Are Landweber exact spectra determined by their coefficient ring?

Question

Let $E$ be a Landweber exact ring spectrum. That is, we have a map of homotopy ring spectra $MU\rightarrow E$ and an isomorphism of homology theories $E_*X\simeq MU_*X\otimes_{MU_*}E_*$. Is the homotopy type of $E$ determined by the graded ring $E_*$?
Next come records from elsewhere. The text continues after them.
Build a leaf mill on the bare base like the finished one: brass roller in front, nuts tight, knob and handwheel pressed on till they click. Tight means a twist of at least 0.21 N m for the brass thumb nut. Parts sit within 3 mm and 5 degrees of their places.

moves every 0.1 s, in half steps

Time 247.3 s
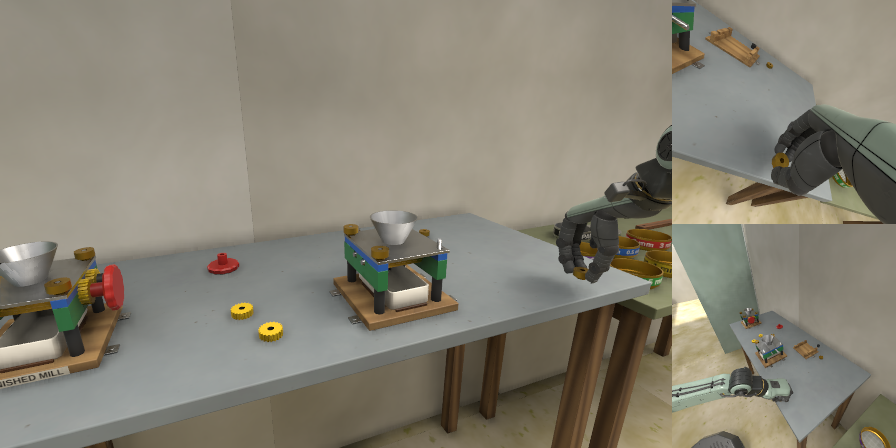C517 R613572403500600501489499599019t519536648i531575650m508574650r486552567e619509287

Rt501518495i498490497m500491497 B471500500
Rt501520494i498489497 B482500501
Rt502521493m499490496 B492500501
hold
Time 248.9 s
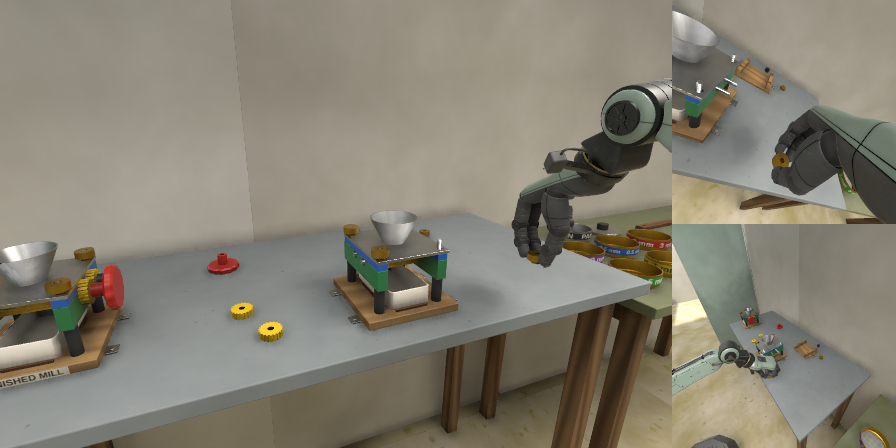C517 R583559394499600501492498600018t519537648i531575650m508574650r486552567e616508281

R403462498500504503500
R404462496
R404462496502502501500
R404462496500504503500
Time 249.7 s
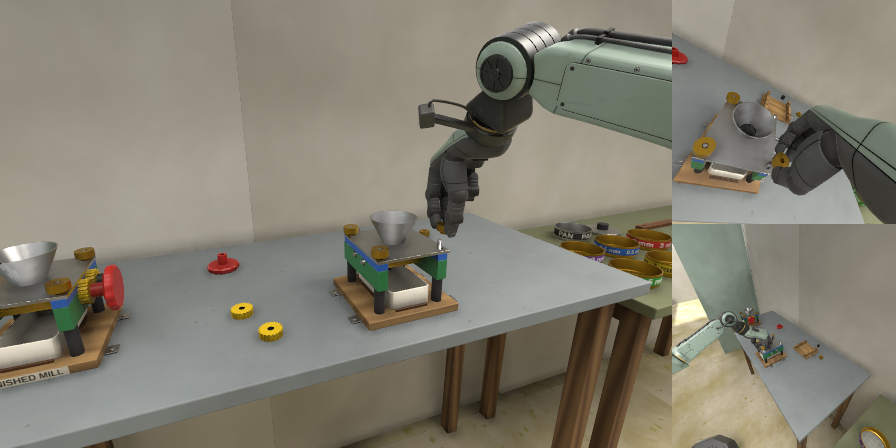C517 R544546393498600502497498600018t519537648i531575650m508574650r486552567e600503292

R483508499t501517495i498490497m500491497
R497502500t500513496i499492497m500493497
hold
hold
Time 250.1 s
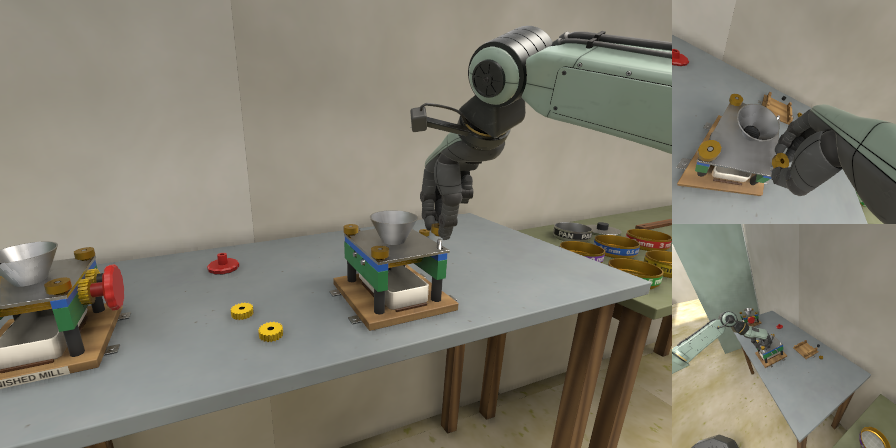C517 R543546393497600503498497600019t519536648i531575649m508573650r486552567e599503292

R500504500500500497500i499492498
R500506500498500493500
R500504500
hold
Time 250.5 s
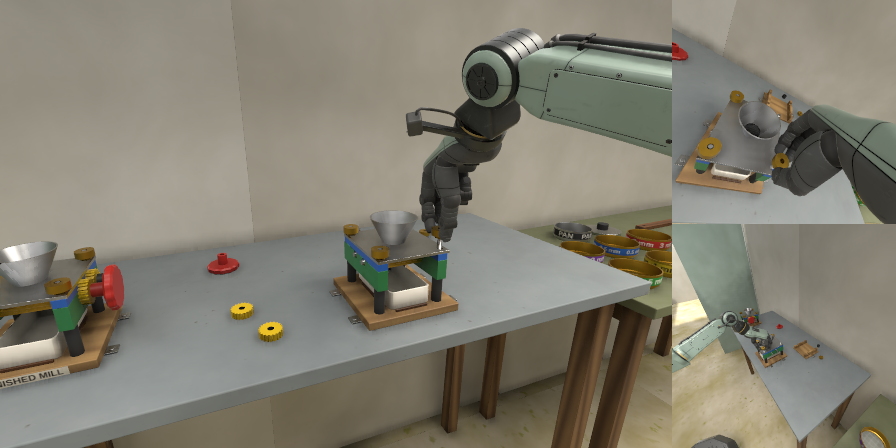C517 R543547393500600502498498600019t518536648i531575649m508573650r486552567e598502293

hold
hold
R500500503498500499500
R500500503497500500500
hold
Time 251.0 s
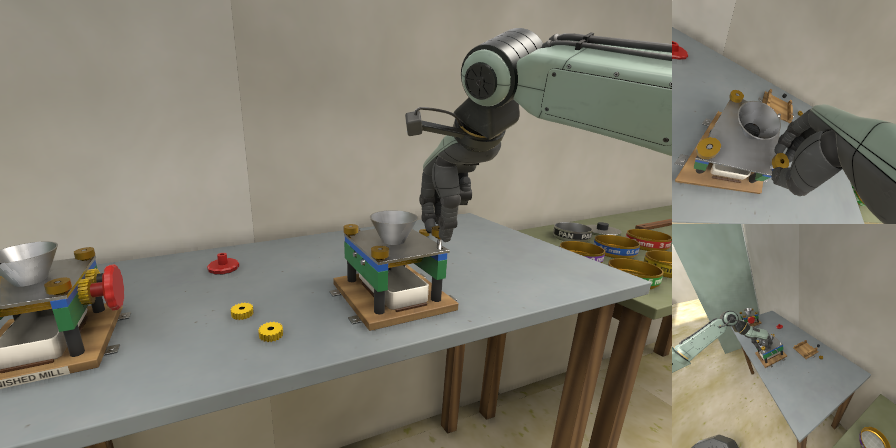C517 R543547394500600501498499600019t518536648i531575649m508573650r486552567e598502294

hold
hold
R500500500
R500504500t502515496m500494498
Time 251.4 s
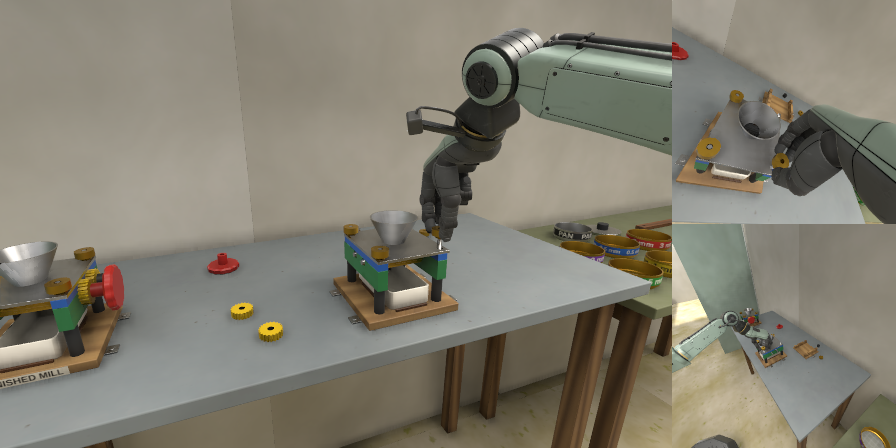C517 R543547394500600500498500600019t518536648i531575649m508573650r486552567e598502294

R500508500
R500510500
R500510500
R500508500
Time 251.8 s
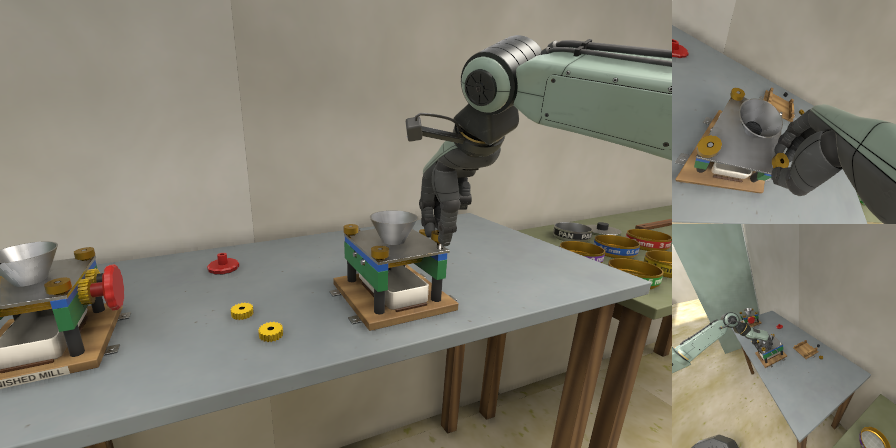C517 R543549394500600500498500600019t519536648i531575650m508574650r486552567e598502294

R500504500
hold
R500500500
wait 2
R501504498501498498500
My best guess is that the answer is "no" which would ideally be proved by finding a (graded) ring $R$ and two (graded), Landweber exact, formal group laws (graded ring maps) $e,f:MU_*\rightarrow R$, such that the spectra representing the two homology theories are not homotopy equivalent.

Answer 1

Put $R_*=\mathbb{Z}_{(p)}[x,y,y^{-1}]$ with $|x|=|y|=2$. Define $f,g\colon BP_*\to R_*$ by \begin{align*} f(v_i) &= \begin{cases} y^{p-1} & \text{ if } i = 1 \\ 0 & \text{ if } i > 1 \end{cases} \\ g(v_i) &= \begin{cases} x^{p-1} & \text{ if } i = 1 \\ y^{p^2-1} & \text{ if } i = 2 \\ 0 & \text{ if } i > 2 \end{cases} \\ \end{align*} This gives Landweber exact ring spectra $A_f$ and $A_g$ of heights one and two respectively, so for a finite spectrum $X$ of type $2$ we have $A_f\wedge X = 0 \neq A_g\wedge X$, so $A_f$ and $A_g$ are not equivalent as spectra.